Начнем, пожалуй, со времен, когда кинемотограф еще был чем-то вроде отдельного вида искусства, ставящего своей задачей то же, что ставит перед собой современный театр — выразить старые, даже вечные идеи и понятия в новой форме, которая соответствовала бы изменившемуся сознанию человека начала XX века — испуганному грузом навалившихся на него перемен, почувствовавшему запах и вкус свободы, оторванному от извечных человеческих основ и готовому защищать приобретенные идеалы.
Например, всем известная история Чарли Чаплина, грустного и смешного,  маленького человека, бунтовавшего против большого и агрессивного мира, стремящегося уничтожить даже  намек на индивидуальность, пренебрегающего общими человеческими законами по  отношению к нижним слоям общества. Особенно сильно это неравенство, вечное и неизменное в нашем мире, было, разумеется, выражено именно в Америке, и Чаплин,  родившийся в практически нищей семье, знал об этом не по наслышке. Может быть, поэтому его фильмы проникнуты таким страстным воплем о милосердии, о том, что все мы — жители одной планеты, что в каждом из нас живет полузадушенная детская мечта и такая же детская вера в чудо, что сила духа не обязательно выражается в пулеметных очередях и грудах окровавленных трупов, которыми так грешит современное кино?

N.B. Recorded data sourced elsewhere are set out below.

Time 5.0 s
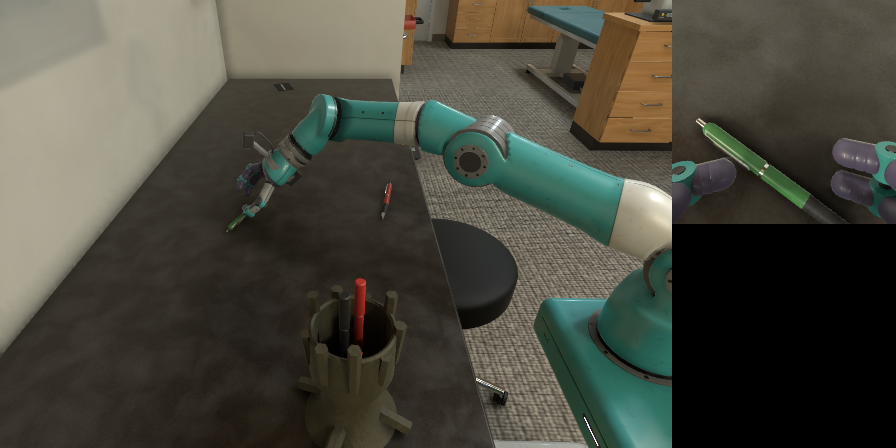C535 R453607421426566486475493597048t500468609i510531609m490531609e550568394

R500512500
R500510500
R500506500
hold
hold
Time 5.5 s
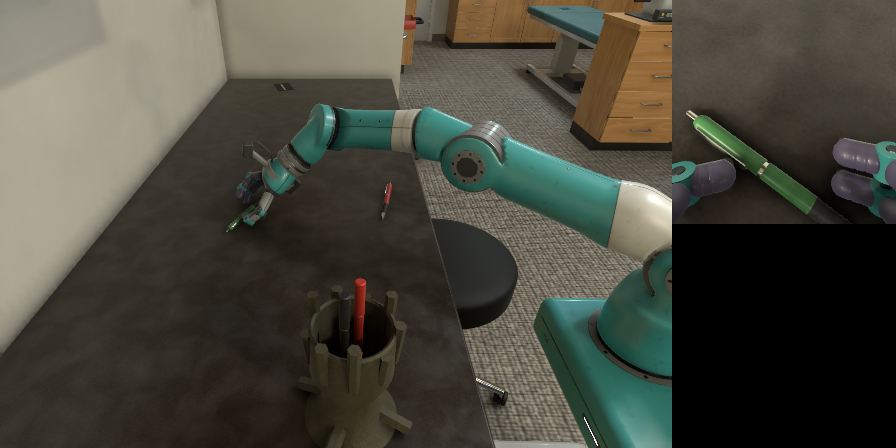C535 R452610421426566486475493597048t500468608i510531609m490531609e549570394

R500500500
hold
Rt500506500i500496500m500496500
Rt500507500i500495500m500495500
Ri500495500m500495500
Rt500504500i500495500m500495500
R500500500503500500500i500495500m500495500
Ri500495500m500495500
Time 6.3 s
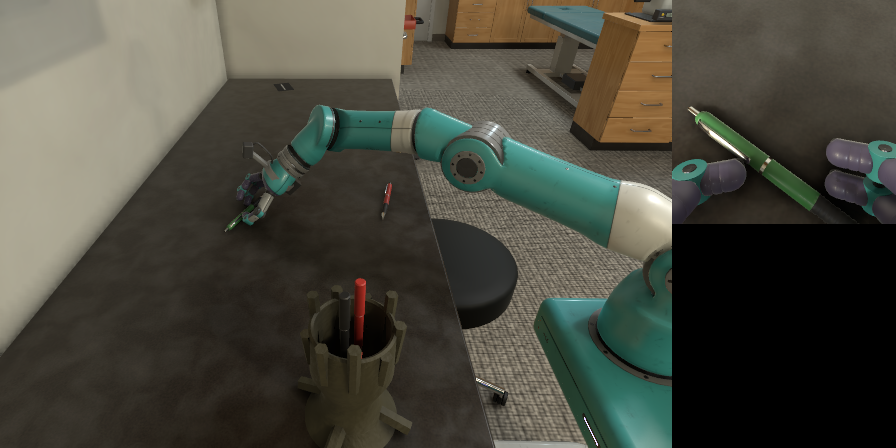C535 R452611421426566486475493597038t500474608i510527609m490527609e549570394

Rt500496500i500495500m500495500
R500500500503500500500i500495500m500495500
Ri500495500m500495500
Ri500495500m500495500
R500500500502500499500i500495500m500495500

А сколько бы я отдала за одну возможность увидеть спектакль Антонена Арто! Живой, разрывающий саму суть мира, его привычных форм, театр, главная цель которого — проникнуть в центр мироздания, в то, что скрыто за прочными стенами нашей черепной коробки, разорвать устоявшуюся паутину нитей-мыслей и заставить зрителя почувствовать хотя бы возможность мыслить по-другому. Не в этом ли истинная цель театра?! Да и не только театра — всего синтеза искусств, если уж на то пошло.
На самом деле, одному человеку сложно бывает изменить историю, и людей, которым это удалось, можно пересчитать по пальцам. Но параллельно с историей общепризнанной, о которой сочиняют учебники, во имя которой раскапывают древние могилы, существует история иная — история познания человеком красоты во всех ее многочисленных формах и проявлениях. И путь этой истории освещается миллионами огней — от огромных, титанического масштаба звезд, таких как Гете или Леонардо да Винчи, до таких, о которых и знает-то далеко не каждый, но которые сумели направить в иную сторону мысли хотя бы скольких-то людей, заставили их задуматься, что большинство на самом деле не всегда право, или что смех может быть оружием поопасней ядерного...

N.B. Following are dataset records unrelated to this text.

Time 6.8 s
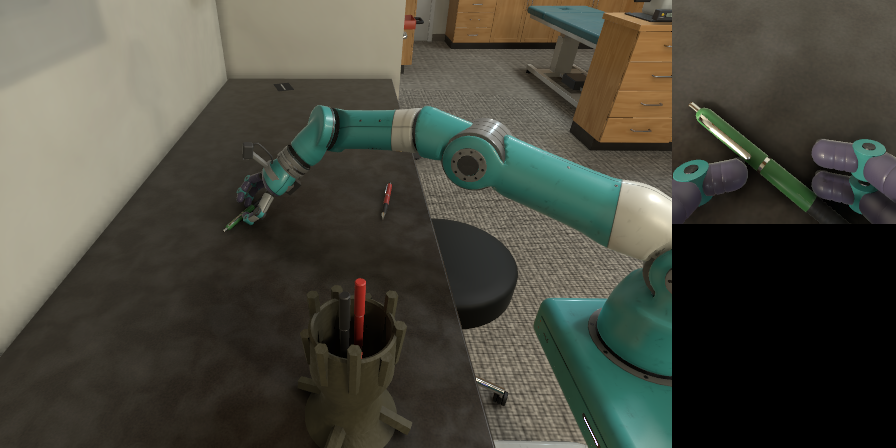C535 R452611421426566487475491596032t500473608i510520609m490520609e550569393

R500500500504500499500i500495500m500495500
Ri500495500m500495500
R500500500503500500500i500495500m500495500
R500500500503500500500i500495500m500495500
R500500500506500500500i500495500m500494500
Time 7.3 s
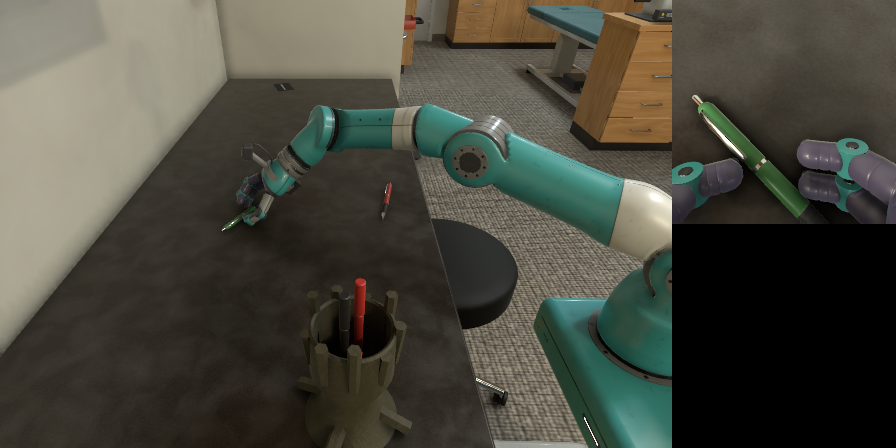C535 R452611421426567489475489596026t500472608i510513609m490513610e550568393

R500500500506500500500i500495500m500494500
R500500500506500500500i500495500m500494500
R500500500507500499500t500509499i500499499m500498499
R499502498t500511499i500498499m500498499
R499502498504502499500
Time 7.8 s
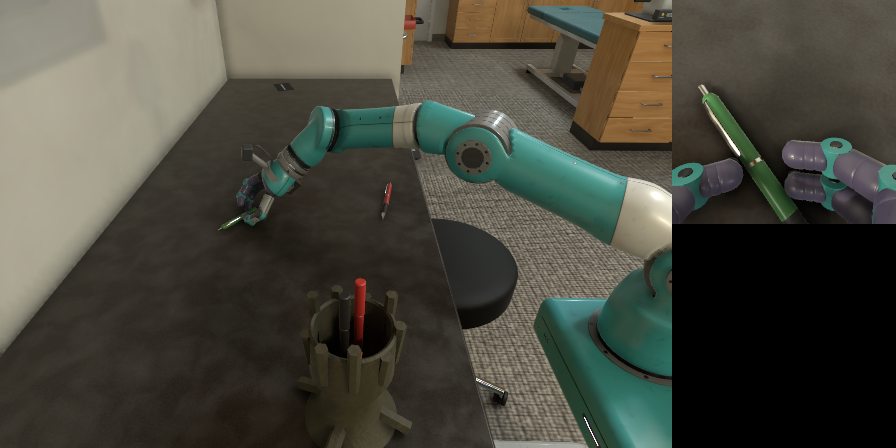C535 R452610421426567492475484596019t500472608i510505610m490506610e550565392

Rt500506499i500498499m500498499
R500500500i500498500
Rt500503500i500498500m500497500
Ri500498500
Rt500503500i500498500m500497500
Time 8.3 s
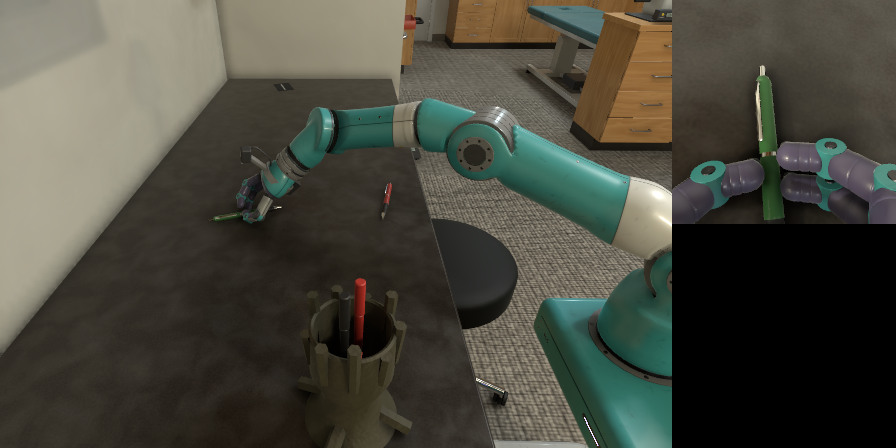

Но у всех этих огней есть одна общая и очень важная черта: все они искали и находили новые пути. Когда история замирает на перекрестке, не зная, куда двинуться дальше, она обращается к помощи своих разведчиков-огней. Как далматины за каретами французских королей, бегут они впереди огромного колеса истории, светлячками освещая ее путь, с риском для себя карабкаясь на огромные горы и переплывая гигантские реки. Но зато теперь сама история может делать выбор, видеть, по какой дороге идти стоит, а на какую даже и ступать опасно — увязнешь, заблудишься, и едва ли сможешь вновь выйти на удобную дорогу...
Крутится колесо истории, и чем дальше, тем стремительней... Все больше нужно ему светлячков-путеводителей... А позади исторической махины остается утоптанный и проложенный путь, все неровности которого изгладятся после ботинками усталого арьергарда многочисленных паломников.
Современный театр как раз и замер возле этой развилки, и помочь ему мы можем, только изобретая, прокладывая все новые и новые пути, только открываясь с каждым поворотом все новым и новым идеям, увлекаясь ими и претворяя их в жизнь, находя все новые способы воздействия на сознание зрителя, будь то странная, сюрреалистичная игра актеров или потрясающие воображение сценические костюмы. Будем же светляками — это ли не самое благородное из возможных призваний?